My favourite track? Well, it depends on my mood, but usually it is Dream about me. Yes, I'm a sensitive fool ;) . Where you end is a great song as well. If you like Hotel, you might also like some previous tracks that feature Moby singing. My favourites are New Dawn Fades (from the album I Like to Score, or even better: Live on the Play DVD) and Stay and Afterlife from the album 18 B-sides.

I can almost hear you think: "WTF? A non-technical post?". Yes, I'm sorry ;) . If you don't understand the dual meaning of the title of this post, then go and buy the album :P .

Wednesday, April 06, 2005

Java Surprise 2: Motivation

In the previous posts I showed that the priority of a cast to a reference type is different from the cast to a primitive type. Martijn Vermaat asked me why the designers of the Java language made this decision. Of course, they have good reasons for design decision, but still the decision is questionable, especially now we have autoboxing.

Let's take a look at this example from the original post:

$ echo "(Integer) - 2" | parse-java -s Expr | aterm2xml --implicit
<Minus>
  <ExprName><Id>Integer</Id></ExprName>
  <Lit><Deci>2</Deci></Lit>
</Minus>

If no priorities where defined in the Java language, then this expression would be ambiguous. I can illustrate this by parsing the same expression using a Java grammar that does not declare priorities. I'm using the SGLR parser for this, which is capable of producing a parse forest (multiple parse trees) if an input is ambiguous. The alternatives are represented by an amb element with 2 or more children.

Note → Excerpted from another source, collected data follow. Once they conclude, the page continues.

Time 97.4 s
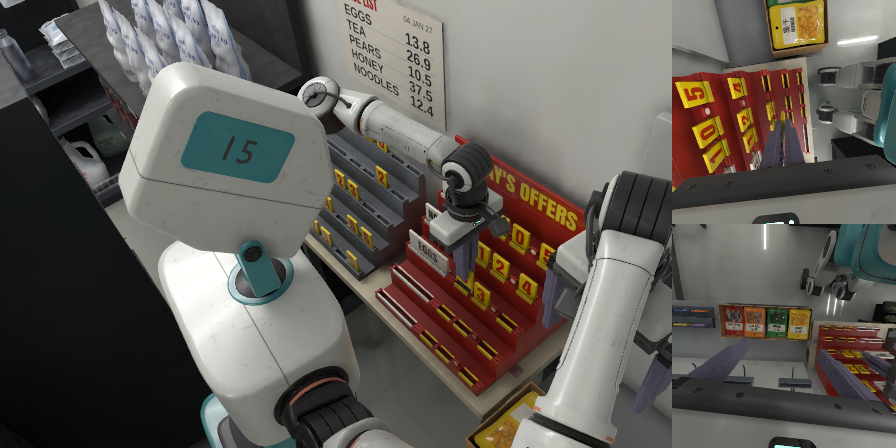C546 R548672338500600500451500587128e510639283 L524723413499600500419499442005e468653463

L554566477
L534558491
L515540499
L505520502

$ "(Integer) - 2" | sglri -p JavaAmb.tbl | aterm2xml --implicit
<amb>
  <Minus>
    <ExprName>
      <Id>Integer</Id>
    </ExprName>
    <Lit>
      <Deci>2</Deci>
    </Lit>
  </Minus>
  <CastRef>
    <ClassOrInterfaceType>
      <TypeName>
        <Id>Integer</Id>
      </TypeName>
    </ClassOrInterfaceType>
    <Minus>
      <Lit>
        <Deci>2</Deci>
      </Lit>
    </Minus>
  </CastRef>
</amb>

This clearly shows that the input is ambiguous: the first alternative is the binary operator (which is the alternative chosen by the Java language) and the other alternative is a cast to a reference type.

However, the cast to an int is not ambiguous, since int is a reserved keyword, thus forbidden as an identifier. So, for this input there is only a single parse option, even in the ambiguous version of Java.

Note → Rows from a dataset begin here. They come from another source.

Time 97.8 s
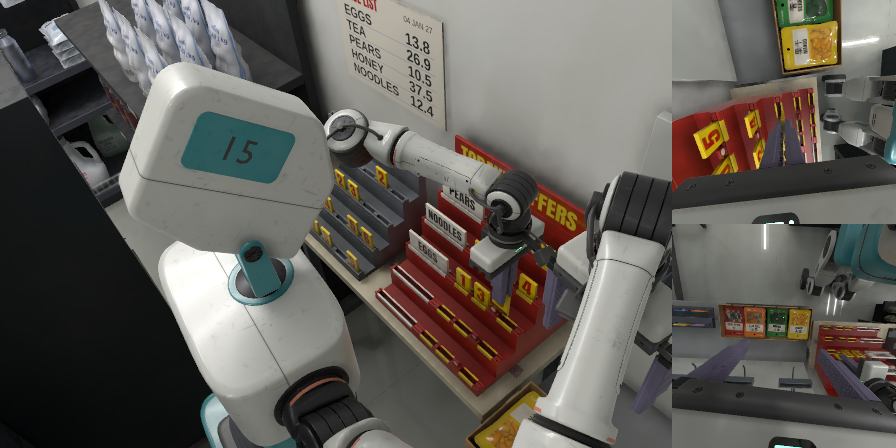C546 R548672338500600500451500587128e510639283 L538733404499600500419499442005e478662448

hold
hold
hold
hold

$ echo "(int) - 2" | sglri -p JavaAmb.tbl | aterm2xml --implicit
<CastPrim>
  <Int/>
  <Minus>
    <Lit><Deci>2</Deci></Lit>
  </Minus>
</CastPrim>

The ambiguity in the first example has to be resolved. So, what should the language designer do? Prefer the cast, or prefer the binary minus? Well, that decision is not very hard: in the first example, the (Integer) is a parenthesized expression, where the expression is the variable Integer. If we ignore this actual value (since it is quite distracting), then the structure of the expression is ( Expression ) - Expression. You will recognize the need for this pattern, since the expression (a * b) - c has exactly the same structure!

The cast to a primitive type does not have the ambiguity problem, since all primitives types are keywords and all keywords are forbidden as identifiers. So, there is no reason to disallow this a primitive cast at this location and for this reason the language designers changed the priority of the primitive cast.

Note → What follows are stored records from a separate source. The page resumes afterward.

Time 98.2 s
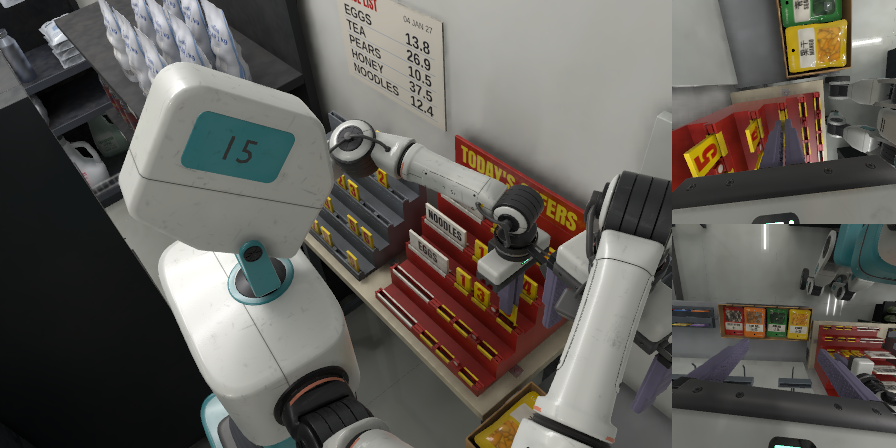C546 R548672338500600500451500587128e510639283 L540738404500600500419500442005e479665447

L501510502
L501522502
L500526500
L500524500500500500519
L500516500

Are there alternatives? Yes, there are, but they are not very attractive either. First, a parenthesized expression name could be forbidden. Using parentheses for a plain identifier (or a qualified name) does not make a lot of sense. Another option is disallow casts to primitive types at this location. This can be annoying, but it makes things more clear and consistent.

Of course, having two different production rules for casts is not attractive. It's just a single language construct, so it should be defined by a single production as well. I wonder what the language designers would have done if autoboxing was already included in the first version of Java, since autoboxing makes this distinction between a reference cast and a primitive cast visible.

Tuesday, April 05, 2005

Java Surprise 2: Another Example

While browsing through the micro testsuites of Java-front, I was remembered of another typical example:

int x = (int) ++y;
int x = (Integer) ++y;

The first statement is allowed. The second is not.

(See the first post on Java Surprise 2 for an explanation)

Java Surprise 2: Cast Priority

I promised a Java Surprise series. Thanks to my full-time job this promise is not hard to remember: every few days there is a fresh surprise for me ;) . The second surprise in this series is actually one a discovered last summer, so I'm cheating a bit. If you know me in real life, then I've probably already bothered you with this one.

First of all: please take a seat. Are you sitting comfortably? Excellent. Did you know that the syntactical priority of a cast to a primitive type is different from the cast to a reference type? Well, it is. Most likely, you will never encounter this, but it is not hard to find an example that will surprise you.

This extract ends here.